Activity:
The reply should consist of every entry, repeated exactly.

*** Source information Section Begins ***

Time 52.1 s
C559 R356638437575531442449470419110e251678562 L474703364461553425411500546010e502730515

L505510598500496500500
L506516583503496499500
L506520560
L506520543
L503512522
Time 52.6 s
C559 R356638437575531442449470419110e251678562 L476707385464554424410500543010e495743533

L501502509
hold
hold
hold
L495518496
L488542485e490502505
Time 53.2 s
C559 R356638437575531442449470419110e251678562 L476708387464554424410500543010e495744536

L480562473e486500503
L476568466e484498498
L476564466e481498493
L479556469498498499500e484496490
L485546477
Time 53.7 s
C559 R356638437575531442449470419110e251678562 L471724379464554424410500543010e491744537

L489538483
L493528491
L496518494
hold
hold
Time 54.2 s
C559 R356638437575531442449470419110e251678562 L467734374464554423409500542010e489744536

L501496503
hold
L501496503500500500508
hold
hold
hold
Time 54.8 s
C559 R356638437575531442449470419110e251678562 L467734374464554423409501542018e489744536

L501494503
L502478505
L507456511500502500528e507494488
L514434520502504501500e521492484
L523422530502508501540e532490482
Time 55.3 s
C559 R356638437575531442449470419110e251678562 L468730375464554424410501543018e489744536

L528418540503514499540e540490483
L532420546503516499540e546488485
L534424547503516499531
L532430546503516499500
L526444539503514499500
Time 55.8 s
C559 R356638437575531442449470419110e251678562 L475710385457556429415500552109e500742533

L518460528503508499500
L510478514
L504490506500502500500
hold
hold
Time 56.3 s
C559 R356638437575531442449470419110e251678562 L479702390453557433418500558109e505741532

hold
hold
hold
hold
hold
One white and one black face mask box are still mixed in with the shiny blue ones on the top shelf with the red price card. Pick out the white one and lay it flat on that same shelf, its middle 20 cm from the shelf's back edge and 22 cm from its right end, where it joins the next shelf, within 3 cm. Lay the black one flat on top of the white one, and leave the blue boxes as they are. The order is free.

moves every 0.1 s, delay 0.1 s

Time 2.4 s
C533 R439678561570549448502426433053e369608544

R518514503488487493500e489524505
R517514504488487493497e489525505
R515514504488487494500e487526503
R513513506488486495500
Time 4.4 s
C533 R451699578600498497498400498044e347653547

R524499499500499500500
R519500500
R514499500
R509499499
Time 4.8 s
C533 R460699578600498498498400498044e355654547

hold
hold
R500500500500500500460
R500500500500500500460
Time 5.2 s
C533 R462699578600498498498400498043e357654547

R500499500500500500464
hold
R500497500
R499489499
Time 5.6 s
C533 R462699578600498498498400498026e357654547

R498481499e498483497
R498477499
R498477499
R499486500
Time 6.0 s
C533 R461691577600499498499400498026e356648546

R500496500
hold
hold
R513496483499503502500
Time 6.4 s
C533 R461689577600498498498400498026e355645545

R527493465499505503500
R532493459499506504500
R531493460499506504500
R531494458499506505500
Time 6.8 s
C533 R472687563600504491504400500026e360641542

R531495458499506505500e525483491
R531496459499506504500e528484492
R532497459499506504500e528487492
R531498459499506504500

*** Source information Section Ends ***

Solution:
Time 52.1 s
C559 R356638437575531442449470419110e251678562 L474703364461553425411500546010e502730515

L505510598500496500500
L506516583503496499500
L506520560
L506520543
L503512522
Time 52.6 s
C559 R356638437575531442449470419110e251678562 L476707385464554424410500543010e495743533

L501502509
hold
hold
hold
L495518496
L488542485e490502505
Time 53.2 s
C559 R356638437575531442449470419110e251678562 L476708387464554424410500543010e495744536

L480562473e486500503
L476568466e484498498
L476564466e481498493
L479556469498498499500e484496490
L485546477
Time 53.7 s
C559 R356638437575531442449470419110e251678562 L471724379464554424410500543010e491744537

L489538483
L493528491
L496518494
hold
hold
Time 54.2 s
C559 R356638437575531442449470419110e251678562 L467734374464554423409500542010e489744536

L501496503
hold
L501496503500500500508
hold
hold
hold
Time 54.8 s
C559 R356638437575531442449470419110e251678562 L467734374464554423409501542018e489744536

L501494503
L502478505
L507456511500502500528e507494488
L514434520502504501500e521492484
L523422530502508501540e532490482
Time 55.3 s
C559 R356638437575531442449470419110e251678562 L468730375464554424410501543018e489744536

L528418540503514499540e540490483
L532420546503516499540e546488485
L534424547503516499531
L532430546503516499500
L526444539503514499500
Time 55.8 s
C559 R356638437575531442449470419110e251678562 L475710385457556429415500552109e500742533

L518460528503508499500
L510478514
L504490506500502500500
hold
hold
Time 56.3 s
C559 R356638437575531442449470419110e251678562 L479702390453557433418500558109e505741532

hold
hold
hold
hold
hold
One white and one black face mask box are still mixed in with the shiny blue ones on the top shelf with the red price card. Pick out the white one and lay it flat on that same shelf, its middle 20 cm from the shelf's back edge and 22 cm from its right end, where it joins the next shelf, within 3 cm. Lay the black one flat on top of the white one, and leave the blue boxes as they are. The order is free.

moves every 0.1 s, delay 0.1 s

Time 2.4 s
C533 R439678561570549448502426433053e369608544

R518514503488487493500e489524505
R517514504488487493497e489525505
R515514504488487494500e487526503
R513513506488486495500
Time 4.4 s
C533 R451699578600498497498400498044e347653547

R524499499500499500500
R519500500
R514499500
R509499499
Time 4.8 s
C533 R460699578600498498498400498044e355654547

hold
hold
R500500500500500500460
R500500500500500500460
Time 5.2 s
C533 R462699578600498498498400498043e357654547

R500499500500500500464
hold
R500497500
R499489499
Time 5.6 s
C533 R462699578600498498498400498026e357654547

R498481499e498483497
R498477499
R498477499
R499486500
Time 6.0 s
C533 R461691577600499498499400498026e356648546

R500496500
hold
hold
R513496483499503502500
Time 6.4 s
C533 R461689577600498498498400498026e355645545

R527493465499505503500
R532493459499506504500
R531493460499506504500
R531494458499506505500
Time 6.8 s
C533 R472687563600504491504400500026e360641542

R531495458499506505500e525483491
R531496459499506504500e528484492
R532497459499506504500e528487492
R531498459499506504500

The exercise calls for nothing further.